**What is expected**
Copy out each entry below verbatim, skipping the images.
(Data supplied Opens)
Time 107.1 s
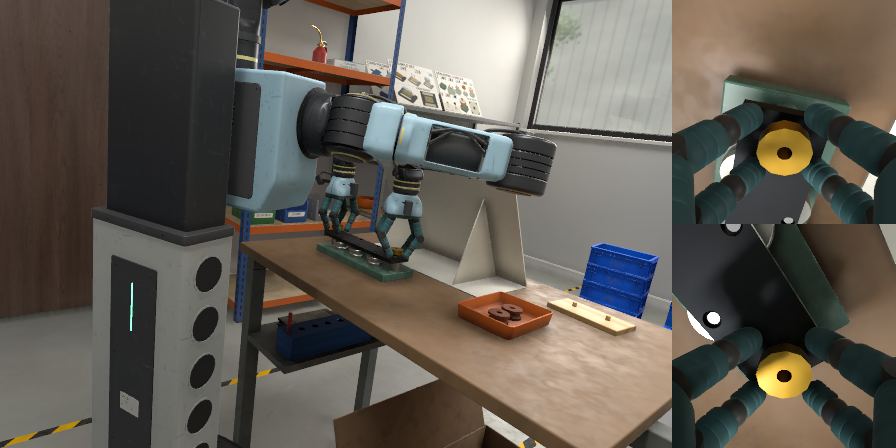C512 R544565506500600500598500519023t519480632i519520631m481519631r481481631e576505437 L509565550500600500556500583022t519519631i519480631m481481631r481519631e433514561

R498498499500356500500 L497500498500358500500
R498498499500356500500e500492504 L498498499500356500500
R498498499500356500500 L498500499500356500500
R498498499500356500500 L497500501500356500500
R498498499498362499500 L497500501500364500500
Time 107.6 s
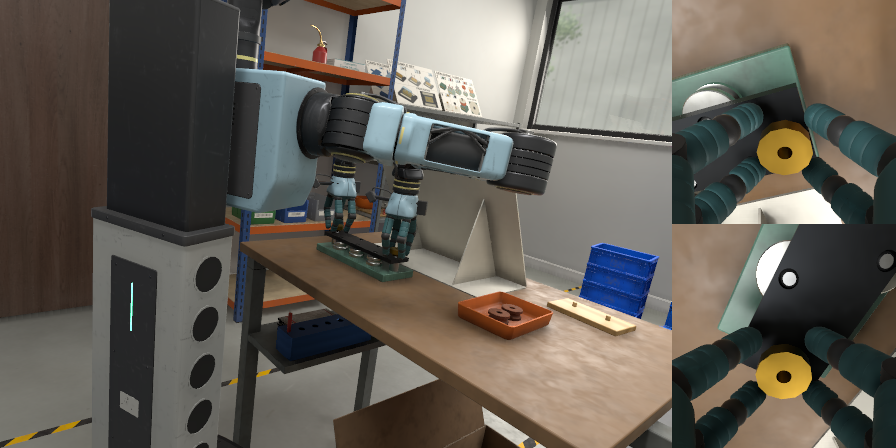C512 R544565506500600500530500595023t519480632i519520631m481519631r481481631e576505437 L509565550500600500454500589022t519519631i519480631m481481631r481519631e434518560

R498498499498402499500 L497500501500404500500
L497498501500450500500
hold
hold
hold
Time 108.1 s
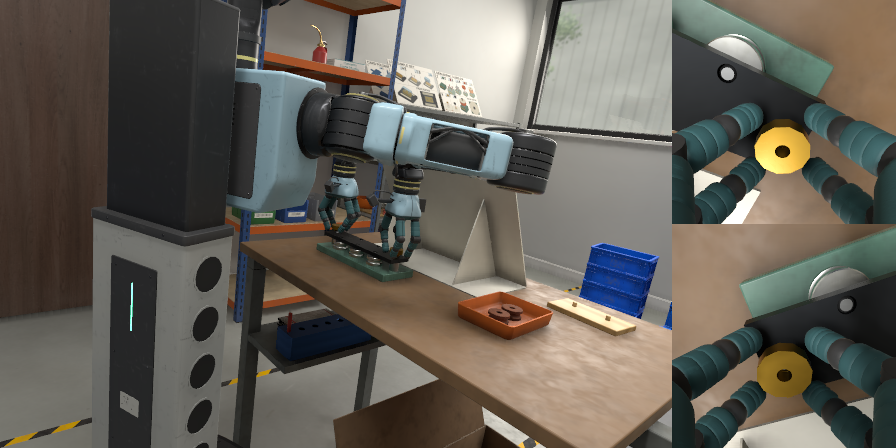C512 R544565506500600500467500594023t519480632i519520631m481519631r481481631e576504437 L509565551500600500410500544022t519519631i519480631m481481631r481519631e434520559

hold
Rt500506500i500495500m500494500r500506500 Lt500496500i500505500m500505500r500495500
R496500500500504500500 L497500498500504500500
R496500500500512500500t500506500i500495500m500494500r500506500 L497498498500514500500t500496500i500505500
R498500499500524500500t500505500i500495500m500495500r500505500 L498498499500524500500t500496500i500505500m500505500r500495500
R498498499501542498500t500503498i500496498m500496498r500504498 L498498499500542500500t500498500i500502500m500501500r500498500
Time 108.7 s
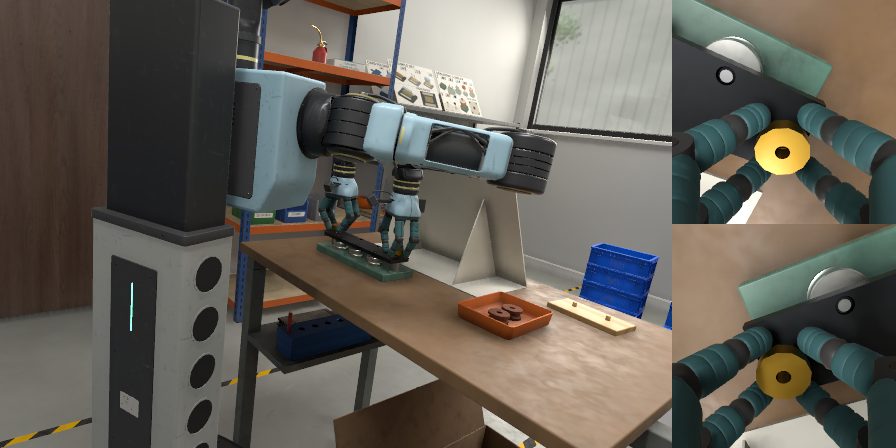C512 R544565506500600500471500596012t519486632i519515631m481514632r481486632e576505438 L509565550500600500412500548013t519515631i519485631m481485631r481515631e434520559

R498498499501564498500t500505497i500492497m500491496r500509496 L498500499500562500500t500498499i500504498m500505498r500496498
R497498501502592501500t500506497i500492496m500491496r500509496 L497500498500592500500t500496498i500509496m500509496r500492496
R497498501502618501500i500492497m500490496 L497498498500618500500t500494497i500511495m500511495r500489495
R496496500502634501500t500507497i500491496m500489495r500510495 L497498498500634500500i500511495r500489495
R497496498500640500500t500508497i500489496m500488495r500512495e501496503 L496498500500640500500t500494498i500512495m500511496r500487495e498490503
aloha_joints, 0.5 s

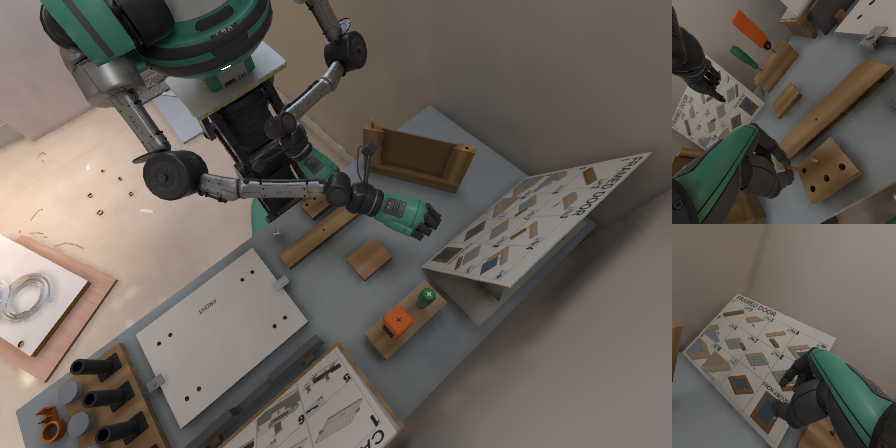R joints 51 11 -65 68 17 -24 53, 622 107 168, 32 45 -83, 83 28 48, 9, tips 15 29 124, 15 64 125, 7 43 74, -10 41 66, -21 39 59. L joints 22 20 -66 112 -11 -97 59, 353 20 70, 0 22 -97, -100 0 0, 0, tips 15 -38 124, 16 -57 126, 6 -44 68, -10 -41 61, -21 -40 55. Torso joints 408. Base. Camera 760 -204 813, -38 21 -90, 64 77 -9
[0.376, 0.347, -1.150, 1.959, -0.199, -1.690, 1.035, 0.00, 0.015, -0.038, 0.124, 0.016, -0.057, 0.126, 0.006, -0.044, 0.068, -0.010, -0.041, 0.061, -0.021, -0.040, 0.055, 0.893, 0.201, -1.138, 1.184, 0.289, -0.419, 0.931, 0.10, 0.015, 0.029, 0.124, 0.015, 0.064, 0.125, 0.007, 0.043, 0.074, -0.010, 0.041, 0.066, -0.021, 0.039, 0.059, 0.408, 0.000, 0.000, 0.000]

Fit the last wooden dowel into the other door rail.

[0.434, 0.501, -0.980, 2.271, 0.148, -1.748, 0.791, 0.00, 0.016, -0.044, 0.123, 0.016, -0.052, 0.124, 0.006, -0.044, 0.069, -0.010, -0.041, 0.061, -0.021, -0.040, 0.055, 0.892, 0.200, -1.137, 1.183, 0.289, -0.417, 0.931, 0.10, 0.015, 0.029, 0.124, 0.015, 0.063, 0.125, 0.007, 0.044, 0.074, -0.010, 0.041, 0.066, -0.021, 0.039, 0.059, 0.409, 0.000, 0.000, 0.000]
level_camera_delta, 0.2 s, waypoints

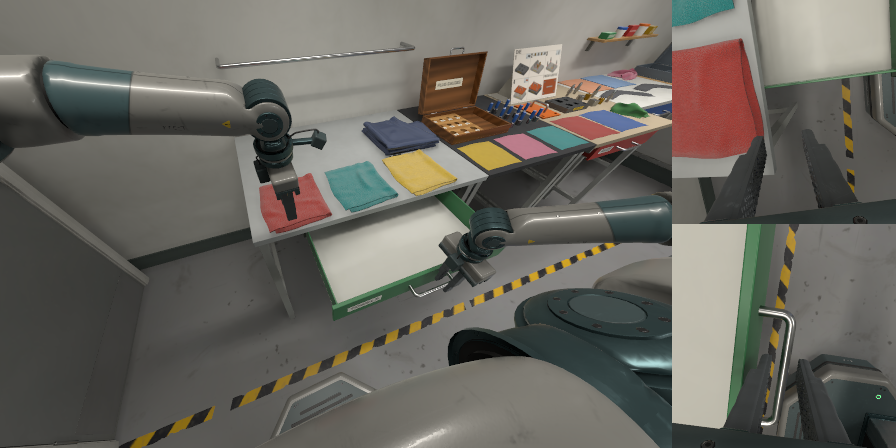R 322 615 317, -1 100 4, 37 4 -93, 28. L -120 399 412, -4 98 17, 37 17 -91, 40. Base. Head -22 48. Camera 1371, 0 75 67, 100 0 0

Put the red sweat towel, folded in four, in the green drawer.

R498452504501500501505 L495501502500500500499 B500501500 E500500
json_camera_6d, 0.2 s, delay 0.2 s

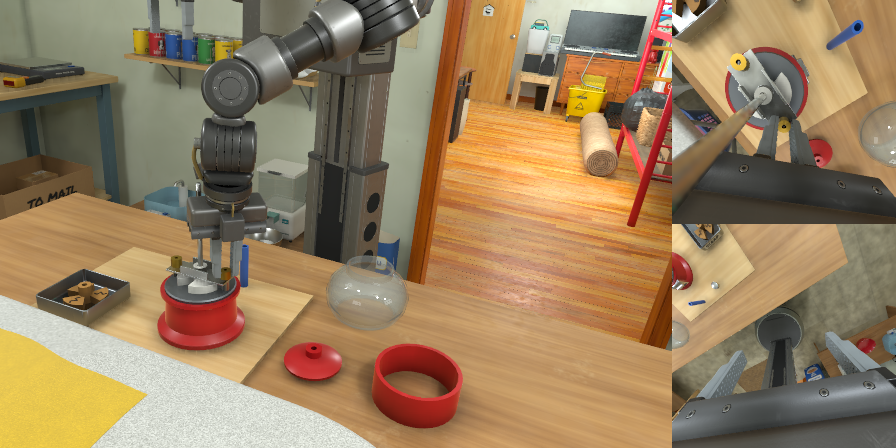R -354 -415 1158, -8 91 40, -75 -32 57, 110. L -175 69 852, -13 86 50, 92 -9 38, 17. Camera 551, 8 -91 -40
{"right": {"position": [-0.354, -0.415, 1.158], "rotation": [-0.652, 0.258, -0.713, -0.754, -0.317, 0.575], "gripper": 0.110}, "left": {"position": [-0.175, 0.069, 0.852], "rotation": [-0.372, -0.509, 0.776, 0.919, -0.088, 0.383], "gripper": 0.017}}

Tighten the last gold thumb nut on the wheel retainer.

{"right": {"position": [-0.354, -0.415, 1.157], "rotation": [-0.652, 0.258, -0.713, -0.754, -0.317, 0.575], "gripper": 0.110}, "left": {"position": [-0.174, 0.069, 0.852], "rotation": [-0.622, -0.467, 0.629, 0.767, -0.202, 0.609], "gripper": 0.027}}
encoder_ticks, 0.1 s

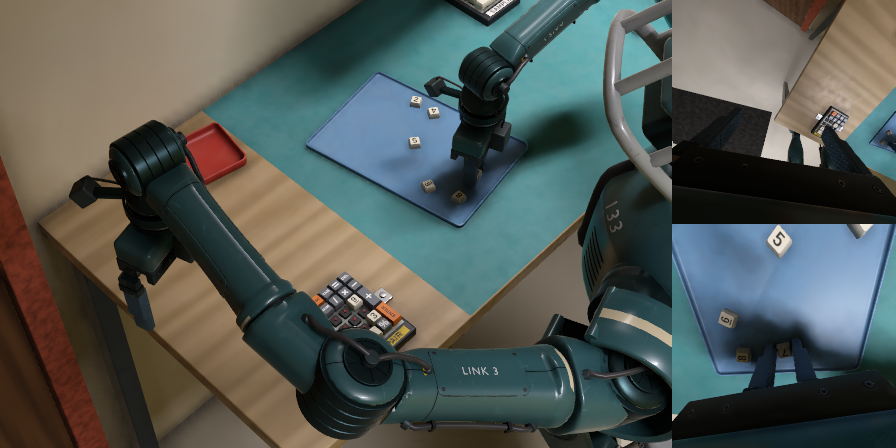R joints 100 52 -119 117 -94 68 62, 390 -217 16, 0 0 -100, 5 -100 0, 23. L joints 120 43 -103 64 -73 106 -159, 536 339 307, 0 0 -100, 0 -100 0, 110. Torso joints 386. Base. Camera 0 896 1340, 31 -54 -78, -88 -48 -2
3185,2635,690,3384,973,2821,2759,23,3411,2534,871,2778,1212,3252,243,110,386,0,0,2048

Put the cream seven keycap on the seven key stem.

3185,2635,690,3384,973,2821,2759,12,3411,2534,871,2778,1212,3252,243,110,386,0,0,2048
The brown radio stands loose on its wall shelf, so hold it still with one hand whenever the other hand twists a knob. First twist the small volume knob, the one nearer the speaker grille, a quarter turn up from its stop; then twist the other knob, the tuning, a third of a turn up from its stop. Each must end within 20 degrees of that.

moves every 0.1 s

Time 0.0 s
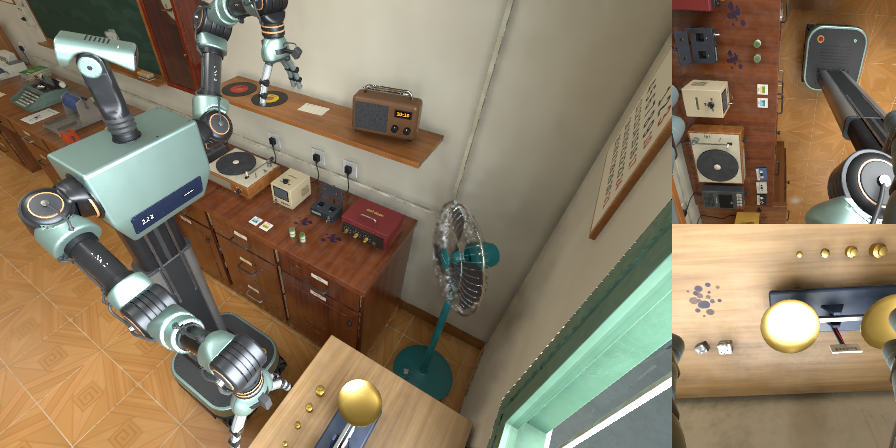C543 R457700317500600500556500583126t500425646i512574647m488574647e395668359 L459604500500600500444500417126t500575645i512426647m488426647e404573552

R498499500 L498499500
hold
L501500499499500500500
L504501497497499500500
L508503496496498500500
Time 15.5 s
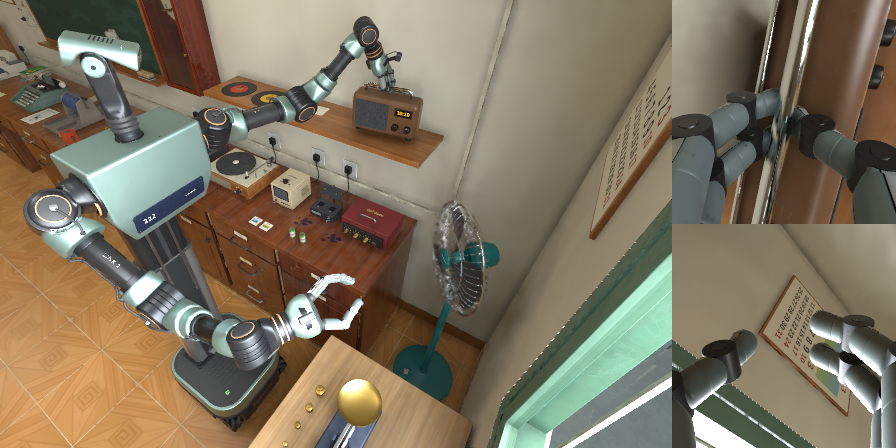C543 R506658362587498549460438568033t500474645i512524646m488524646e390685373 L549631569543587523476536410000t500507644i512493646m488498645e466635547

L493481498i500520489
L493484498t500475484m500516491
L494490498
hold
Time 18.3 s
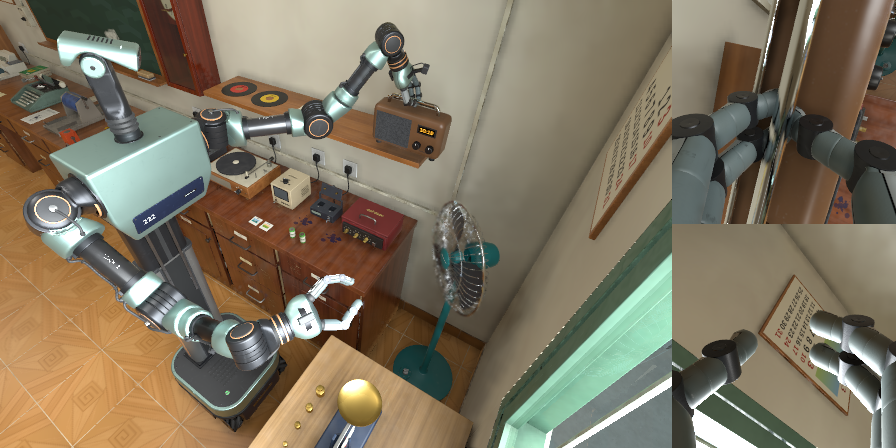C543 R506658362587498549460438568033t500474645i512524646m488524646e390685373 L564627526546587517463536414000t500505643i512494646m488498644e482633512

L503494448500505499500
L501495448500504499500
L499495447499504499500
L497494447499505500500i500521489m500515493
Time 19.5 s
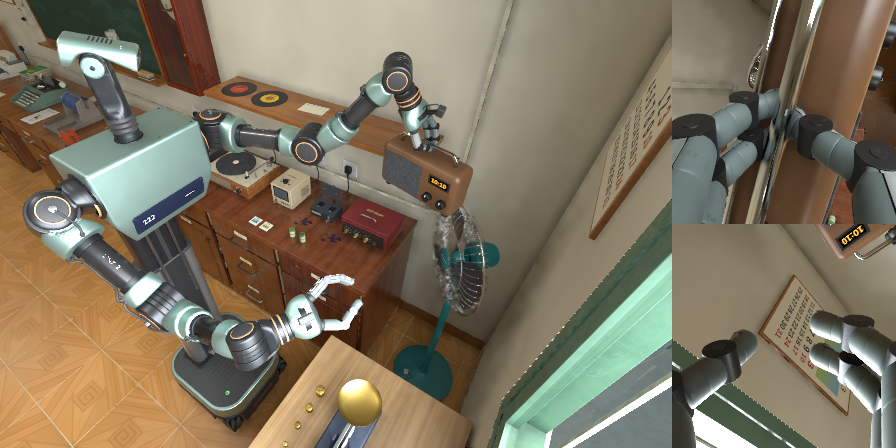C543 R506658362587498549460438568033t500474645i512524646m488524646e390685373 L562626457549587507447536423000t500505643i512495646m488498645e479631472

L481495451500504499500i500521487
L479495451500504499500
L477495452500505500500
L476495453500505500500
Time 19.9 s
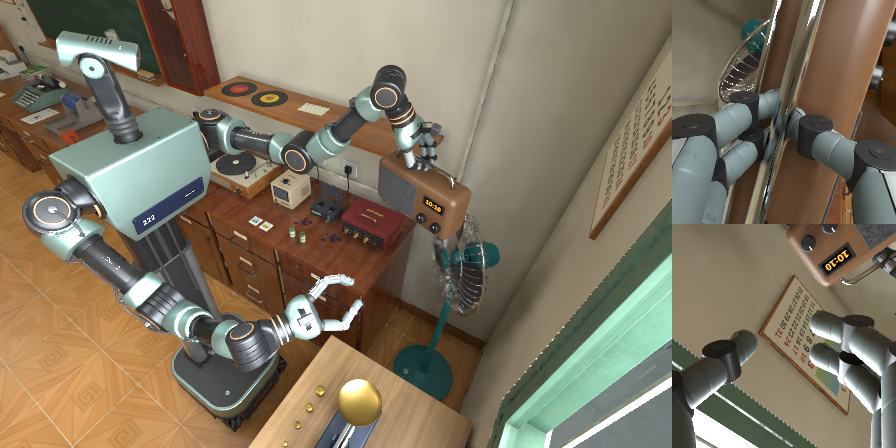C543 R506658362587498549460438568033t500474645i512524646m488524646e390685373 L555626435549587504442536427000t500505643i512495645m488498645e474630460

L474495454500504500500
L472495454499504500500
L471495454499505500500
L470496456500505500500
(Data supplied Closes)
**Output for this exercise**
Time 107.1 s
C512 R544565506500600500598500519023t519480632i519520631m481519631r481481631e576505437 L509565550500600500556500583022t519519631i519480631m481481631r481519631e433514561

R498498499500356500500 L497500498500358500500
R498498499500356500500e500492504 L498498499500356500500
R498498499500356500500 L498500499500356500500
R498498499500356500500 L497500501500356500500
R498498499498362499500 L497500501500364500500
Time 107.6 s
C512 R544565506500600500530500595023t519480632i519520631m481519631r481481631e576505437 L509565550500600500454500589022t519519631i519480631m481481631r481519631e434518560

R498498499498402499500 L497500501500404500500
L497498501500450500500
hold
hold
hold
Time 108.1 s
C512 R544565506500600500467500594023t519480632i519520631m481519631r481481631e576504437 L509565551500600500410500544022t519519631i519480631m481481631r481519631e434520559

hold
Rt500506500i500495500m500494500r500506500 Lt500496500i500505500m500505500r500495500
R496500500500504500500 L497500498500504500500
R496500500500512500500t500506500i500495500m500494500r500506500 L497498498500514500500t500496500i500505500
R498500499500524500500t500505500i500495500m500495500r500505500 L498498499500524500500t500496500i500505500m500505500r500495500
R498498499501542498500t500503498i500496498m500496498r500504498 L498498499500542500500t500498500i500502500m500501500r500498500
Time 108.7 s
C512 R544565506500600500471500596012t519486632i519515631m481514632r481486632e576505438 L509565550500600500412500548013t519515631i519485631m481485631r481515631e434520559

R498498499501564498500t500505497i500492497m500491496r500509496 L498500499500562500500t500498499i500504498m500505498r500496498
R497498501502592501500t500506497i500492496m500491496r500509496 L497500498500592500500t500496498i500509496m500509496r500492496
R497498501502618501500i500492497m500490496 L497498498500618500500t500494497i500511495m500511495r500489495
R496496500502634501500t500507497i500491496m500489495r500510495 L497498498500634500500i500511495r500489495
R497496498500640500500t500508497i500489496m500488495r500512495e501496503 L496498500500640500500t500494498i500512495m500511496r500487495e498490503
aloha_joints, 0.5 s

R joints 51 11 -65 68 17 -24 53, 622 107 168, 32 45 -83, 83 28 48, 9, tips 15 29 124, 15 64 125, 7 43 74, -10 41 66, -21 39 59. L joints 22 20 -66 112 -11 -97 59, 353 20 70, 0 22 -97, -100 0 0, 0, tips 15 -38 124, 16 -57 126, 6 -44 68, -10 -41 61, -21 -40 55. Torso joints 408. Base. Camera 760 -204 813, -38 21 -90, 64 77 -9
[0.376, 0.347, -1.150, 1.959, -0.199, -1.690, 1.035, 0.00, 0.015, -0.038, 0.124, 0.016, -0.057, 0.126, 0.006, -0.044, 0.068, -0.010, -0.041, 0.061, -0.021, -0.040, 0.055, 0.893, 0.201, -1.138, 1.184, 0.289, -0.419, 0.931, 0.10, 0.015, 0.029, 0.124, 0.015, 0.064, 0.125, 0.007, 0.043, 0.074, -0.010, 0.041, 0.066, -0.021, 0.039, 0.059, 0.408, 0.000, 0.000, 0.000]

Fit the last wooden dowel into the other door rail.

[0.434, 0.501, -0.980, 2.271, 0.148, -1.748, 0.791, 0.00, 0.016, -0.044, 0.123, 0.016, -0.052, 0.124, 0.006, -0.044, 0.069, -0.010, -0.041, 0.061, -0.021, -0.040, 0.055, 0.892, 0.200, -1.137, 1.183, 0.289, -0.417, 0.931, 0.10, 0.015, 0.029, 0.124, 0.015, 0.063, 0.125, 0.007, 0.044, 0.074, -0.010, 0.041, 0.066, -0.021, 0.039, 0.059, 0.409, 0.000, 0.000, 0.000]
level_camera_delta, 0.2 s, waypoints

R 322 615 317, -1 100 4, 37 4 -93, 28. L -120 399 412, -4 98 17, 37 17 -91, 40. Base. Head -22 48. Camera 1371, 0 75 67, 100 0 0

Put the red sweat towel, folded in four, in the green drawer.

R498452504501500501505 L495501502500500500499 B500501500 E500500
json_camera_6d, 0.2 s, delay 0.2 s

R -354 -415 1158, -8 91 40, -75 -32 57, 110. L -175 69 852, -13 86 50, 92 -9 38, 17. Camera 551, 8 -91 -40
{"right": {"position": [-0.354, -0.415, 1.158], "rotation": [-0.652, 0.258, -0.713, -0.754, -0.317, 0.575], "gripper": 0.110}, "left": {"position": [-0.175, 0.069, 0.852], "rotation": [-0.372, -0.509, 0.776, 0.919, -0.088, 0.383], "gripper": 0.017}}

Tighten the last gold thumb nut on the wheel retainer.

{"right": {"position": [-0.354, -0.415, 1.157], "rotation": [-0.652, 0.258, -0.713, -0.754, -0.317, 0.575], "gripper": 0.110}, "left": {"position": [-0.174, 0.069, 0.852], "rotation": [-0.622, -0.467, 0.629, 0.767, -0.202, 0.609], "gripper": 0.027}}
encoder_ticks, 0.1 s

R joints 100 52 -119 117 -94 68 62, 390 -217 16, 0 0 -100, 5 -100 0, 23. L joints 120 43 -103 64 -73 106 -159, 536 339 307, 0 0 -100, 0 -100 0, 110. Torso joints 386. Base. Camera 0 896 1340, 31 -54 -78, -88 -48 -2
3185,2635,690,3384,973,2821,2759,23,3411,2534,871,2778,1212,3252,243,110,386,0,0,2048

Put the cream seven keycap on the seven key stem.

3185,2635,690,3384,973,2821,2759,12,3411,2534,871,2778,1212,3252,243,110,386,0,0,2048
The brown radio stands loose on its wall shelf, so hold it still with one hand whenever the other hand twists a knob. First twist the small volume knob, the one nearer the speaker grille, a quarter turn up from its stop; then twist the other knob, the tuning, a third of a turn up from its stop. Each must end within 20 degrees of that.

moves every 0.1 s

Time 0.0 s
C543 R457700317500600500556500583126t500425646i512574647m488574647e395668359 L459604500500600500444500417126t500575645i512426647m488426647e404573552

R498499500 L498499500
hold
L501500499499500500500
L504501497497499500500
L508503496496498500500
Time 15.5 s
C543 R506658362587498549460438568033t500474645i512524646m488524646e390685373 L549631569543587523476536410000t500507644i512493646m488498645e466635547

L493481498i500520489
L493484498t500475484m500516491
L494490498
hold
Time 18.3 s
C543 R506658362587498549460438568033t500474645i512524646m488524646e390685373 L564627526546587517463536414000t500505643i512494646m488498644e482633512

L503494448500505499500
L501495448500504499500
L499495447499504499500
L497494447499505500500i500521489m500515493
Time 19.5 s
C543 R506658362587498549460438568033t500474645i512524646m488524646e390685373 L562626457549587507447536423000t500505643i512495646m488498645e479631472

L481495451500504499500i500521487
L479495451500504499500
L477495452500505500500
L476495453500505500500
Time 19.9 s
C543 R506658362587498549460438568033t500474645i512524646m488524646e390685373 L555626435549587504442536427000t500505643i512495645m488498645e474630460

L474495454500504500500
L472495454499504500500
L471495454499505500500
L470496456500505500500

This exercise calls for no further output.